How to Teach Impulse Control at Home

Be explicit about how your child is to behave.
Instead of telling her to “be good” at the playground, tell her to “wait in line for the slide, and don’t push.”
Hold your child accountable for his actions.
Keep punishments short and appropriate, but let them remind your child that he is responsible for his own behavior. A good rule of thumb for time-outs is one minute for each year of a child’s age.
Discourage a problem behavior by “charging” for each infraction.
This strategy rewards your child for not engaging in an inappropriate behavior, such as interrupting your phone calls.
How it works:
  • Determine, roughly, how many times a week your child interrupts you during a phone call, and fill a jar with slightly fewer quarters.
  • Tell your child that these are hers to keep at the end of the week, but that you will remove one each time she interrupts a call.
  • As the behavior begins to diminish, reduce the number of quarters you put in the jar at the beginning of the week.
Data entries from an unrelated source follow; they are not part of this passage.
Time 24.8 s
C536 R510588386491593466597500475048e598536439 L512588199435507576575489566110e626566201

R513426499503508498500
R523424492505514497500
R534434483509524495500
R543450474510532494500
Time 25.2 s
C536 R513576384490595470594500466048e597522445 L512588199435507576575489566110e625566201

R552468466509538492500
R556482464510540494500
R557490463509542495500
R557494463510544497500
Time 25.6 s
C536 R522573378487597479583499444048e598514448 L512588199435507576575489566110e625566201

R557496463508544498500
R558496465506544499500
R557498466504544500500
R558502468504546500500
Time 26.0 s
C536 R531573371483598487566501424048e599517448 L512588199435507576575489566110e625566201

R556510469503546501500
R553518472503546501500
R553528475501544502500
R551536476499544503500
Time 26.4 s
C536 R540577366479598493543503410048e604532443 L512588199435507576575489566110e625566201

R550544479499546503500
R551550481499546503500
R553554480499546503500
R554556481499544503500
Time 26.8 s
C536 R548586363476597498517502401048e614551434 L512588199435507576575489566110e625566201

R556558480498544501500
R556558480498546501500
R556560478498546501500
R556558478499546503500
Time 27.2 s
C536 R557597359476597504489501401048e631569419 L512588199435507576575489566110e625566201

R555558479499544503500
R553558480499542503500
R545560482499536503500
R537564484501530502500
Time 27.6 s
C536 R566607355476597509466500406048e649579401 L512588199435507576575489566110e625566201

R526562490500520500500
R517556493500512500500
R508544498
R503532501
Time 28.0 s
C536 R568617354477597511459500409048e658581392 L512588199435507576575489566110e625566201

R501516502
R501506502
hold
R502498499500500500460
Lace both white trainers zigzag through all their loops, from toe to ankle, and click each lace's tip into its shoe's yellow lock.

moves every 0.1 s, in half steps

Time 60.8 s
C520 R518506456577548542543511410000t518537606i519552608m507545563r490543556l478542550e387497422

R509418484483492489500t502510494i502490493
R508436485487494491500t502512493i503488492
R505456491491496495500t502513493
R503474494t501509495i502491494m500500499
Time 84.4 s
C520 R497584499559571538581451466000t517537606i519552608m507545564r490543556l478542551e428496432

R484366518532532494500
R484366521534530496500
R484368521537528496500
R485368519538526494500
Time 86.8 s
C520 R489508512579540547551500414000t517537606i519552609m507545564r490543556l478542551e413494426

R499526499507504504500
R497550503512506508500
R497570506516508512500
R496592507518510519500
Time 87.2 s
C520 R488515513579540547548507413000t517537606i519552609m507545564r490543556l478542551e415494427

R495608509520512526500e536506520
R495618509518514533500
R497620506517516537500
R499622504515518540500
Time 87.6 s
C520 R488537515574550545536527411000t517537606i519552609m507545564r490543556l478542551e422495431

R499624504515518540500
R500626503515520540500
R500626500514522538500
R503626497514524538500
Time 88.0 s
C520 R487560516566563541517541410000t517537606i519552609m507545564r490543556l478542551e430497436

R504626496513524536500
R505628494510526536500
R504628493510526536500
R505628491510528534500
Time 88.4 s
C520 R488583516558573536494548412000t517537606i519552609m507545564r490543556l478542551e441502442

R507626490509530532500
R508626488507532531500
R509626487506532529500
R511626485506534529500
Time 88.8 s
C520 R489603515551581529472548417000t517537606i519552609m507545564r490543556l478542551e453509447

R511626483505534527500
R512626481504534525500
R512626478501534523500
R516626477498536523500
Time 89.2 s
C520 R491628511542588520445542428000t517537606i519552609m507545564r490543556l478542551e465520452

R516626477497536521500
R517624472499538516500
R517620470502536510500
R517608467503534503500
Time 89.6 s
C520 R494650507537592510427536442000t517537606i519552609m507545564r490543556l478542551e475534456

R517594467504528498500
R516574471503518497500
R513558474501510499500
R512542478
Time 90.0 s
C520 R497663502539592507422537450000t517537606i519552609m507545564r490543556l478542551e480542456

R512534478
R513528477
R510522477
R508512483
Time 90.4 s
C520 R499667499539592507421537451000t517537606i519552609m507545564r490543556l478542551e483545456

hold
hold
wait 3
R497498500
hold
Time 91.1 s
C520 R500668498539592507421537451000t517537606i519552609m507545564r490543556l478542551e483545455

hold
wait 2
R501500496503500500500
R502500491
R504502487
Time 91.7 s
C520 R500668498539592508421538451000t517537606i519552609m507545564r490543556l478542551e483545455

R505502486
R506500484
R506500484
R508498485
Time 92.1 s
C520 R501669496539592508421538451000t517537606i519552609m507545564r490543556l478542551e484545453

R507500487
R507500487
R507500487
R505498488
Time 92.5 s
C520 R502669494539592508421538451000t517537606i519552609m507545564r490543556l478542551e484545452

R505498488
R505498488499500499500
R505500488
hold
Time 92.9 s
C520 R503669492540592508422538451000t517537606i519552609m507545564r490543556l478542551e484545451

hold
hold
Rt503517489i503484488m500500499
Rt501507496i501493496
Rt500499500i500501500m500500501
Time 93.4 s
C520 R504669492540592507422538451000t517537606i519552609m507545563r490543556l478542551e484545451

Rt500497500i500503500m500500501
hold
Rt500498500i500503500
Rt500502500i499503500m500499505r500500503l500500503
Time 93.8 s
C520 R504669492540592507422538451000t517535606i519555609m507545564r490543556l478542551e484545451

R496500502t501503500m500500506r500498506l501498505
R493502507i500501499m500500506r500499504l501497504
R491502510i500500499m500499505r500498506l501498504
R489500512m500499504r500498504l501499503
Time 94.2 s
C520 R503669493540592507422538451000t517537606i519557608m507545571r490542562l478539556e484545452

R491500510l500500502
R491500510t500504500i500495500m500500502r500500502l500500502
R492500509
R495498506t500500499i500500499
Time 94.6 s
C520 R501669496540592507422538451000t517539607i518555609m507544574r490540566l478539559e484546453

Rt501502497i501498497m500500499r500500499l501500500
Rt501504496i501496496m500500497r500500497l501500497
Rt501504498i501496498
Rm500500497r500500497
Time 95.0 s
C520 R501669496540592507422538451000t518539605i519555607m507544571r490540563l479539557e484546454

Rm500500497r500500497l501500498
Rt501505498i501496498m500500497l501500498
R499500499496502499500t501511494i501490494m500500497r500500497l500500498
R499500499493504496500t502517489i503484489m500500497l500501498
Special Rules for Special Occasions

Go easy on minor missteps.
If your child spills milk because he’s pouring it quickly, help him clean the mess, talk to him about the importance of being careful, and move on.
Anticipate potentially explosive situations.
Children with ADHD need consistency and routine, but the unpredictable will sometimes happen.
Prepare your child for special occasions: Explain where you’re going, who will be there, what activities are planned, and how he should behave. Plan a way for him to signal you if he’s becoming overwhelmed, such as putting his hand in yours. (You can do the same if you sense a meltdown in the making.)